D-Cubed: Defect Driven Design

I'm intrigued by the possibilities of Defect Driven Design. Now, I realise that it may not be entirely serious, but there's something in there that makes me stop and think.

The thing that appeals most is the concept that there is no difference between a story and a bug report. This helps provide an answer to the perennial question of how to factor in and prioritise bugs to the development plan. You don't need to think of them as being bits of functionality that weren't written right the first time, you just treat them as new stories and add them into the main story list (or its moral equivalent, the Giant Gantt Chart of Doom, if you're using MS Project).

As a developer, it can sometimes be a little embarrassing to have your dirty laundry aired in public ("you see that stain? That's where you cut-and-pasted some code and introduced a nasty little bug. And that mark over there? The lumpy one. That's where you didn't test the corner-cases for that algorithm") but in terms of focussing developer effort, treating all bugs as stories gives the business more visibility into the whole mysterious world of software development. It also means that those iterations where a lot of effort is spent fixing bugs appear not as dips in productivity but as the final iteration before productivity bounced up again. Bugs stop being this hidden stuff that's been swept under the carpet until you can't walk across the room safely and start being something that can be acknowledged and dealt with using normal project management tools.

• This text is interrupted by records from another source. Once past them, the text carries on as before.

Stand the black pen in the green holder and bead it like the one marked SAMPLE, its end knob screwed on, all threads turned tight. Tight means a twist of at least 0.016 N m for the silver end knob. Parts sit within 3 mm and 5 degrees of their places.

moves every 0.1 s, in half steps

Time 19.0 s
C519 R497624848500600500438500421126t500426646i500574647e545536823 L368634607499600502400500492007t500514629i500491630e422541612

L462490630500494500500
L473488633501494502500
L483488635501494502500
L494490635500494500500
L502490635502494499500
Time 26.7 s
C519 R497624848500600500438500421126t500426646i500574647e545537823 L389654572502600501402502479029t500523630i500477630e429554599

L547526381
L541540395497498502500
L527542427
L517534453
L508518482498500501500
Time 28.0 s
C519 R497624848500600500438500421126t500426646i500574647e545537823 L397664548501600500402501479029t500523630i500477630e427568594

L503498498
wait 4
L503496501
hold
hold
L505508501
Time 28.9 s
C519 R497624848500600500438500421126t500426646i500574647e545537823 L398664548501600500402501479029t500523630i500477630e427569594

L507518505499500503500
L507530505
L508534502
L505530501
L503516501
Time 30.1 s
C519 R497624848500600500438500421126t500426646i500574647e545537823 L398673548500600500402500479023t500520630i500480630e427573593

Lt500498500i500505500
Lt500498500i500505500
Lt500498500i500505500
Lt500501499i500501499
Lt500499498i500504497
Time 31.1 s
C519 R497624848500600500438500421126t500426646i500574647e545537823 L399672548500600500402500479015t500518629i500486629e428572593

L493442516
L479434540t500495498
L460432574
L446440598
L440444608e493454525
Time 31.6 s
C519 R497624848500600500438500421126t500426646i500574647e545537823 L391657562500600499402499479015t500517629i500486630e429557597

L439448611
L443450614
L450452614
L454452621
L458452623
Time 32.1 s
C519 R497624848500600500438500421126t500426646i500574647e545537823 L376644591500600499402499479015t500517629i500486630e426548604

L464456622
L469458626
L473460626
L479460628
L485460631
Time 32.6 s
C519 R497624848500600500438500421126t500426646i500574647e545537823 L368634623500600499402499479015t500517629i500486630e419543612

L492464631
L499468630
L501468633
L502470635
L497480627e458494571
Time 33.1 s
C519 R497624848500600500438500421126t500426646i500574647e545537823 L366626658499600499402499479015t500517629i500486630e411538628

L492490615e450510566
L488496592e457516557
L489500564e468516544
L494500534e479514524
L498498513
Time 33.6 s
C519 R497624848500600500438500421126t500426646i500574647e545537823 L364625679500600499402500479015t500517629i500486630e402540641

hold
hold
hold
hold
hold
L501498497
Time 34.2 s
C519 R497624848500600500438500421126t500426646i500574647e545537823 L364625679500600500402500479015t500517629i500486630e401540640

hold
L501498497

You can almost see this sort of thing happening now in the traditional cost of change curve that gets drawn for a waterfall project. There's typically a label underneath it which reads "a change here costs $1, the same change here costs $10 and the same change here costs $1000". You'll notice that anything that gets picked up in the testing phase implicitly costs the same as introducing a new requirement at this stage.

Do I seriously believe that it's responsible to write software using D-Cubed? I think not, but I wonder if we can't take the concept of "bug as story" and apply it successfully to our work.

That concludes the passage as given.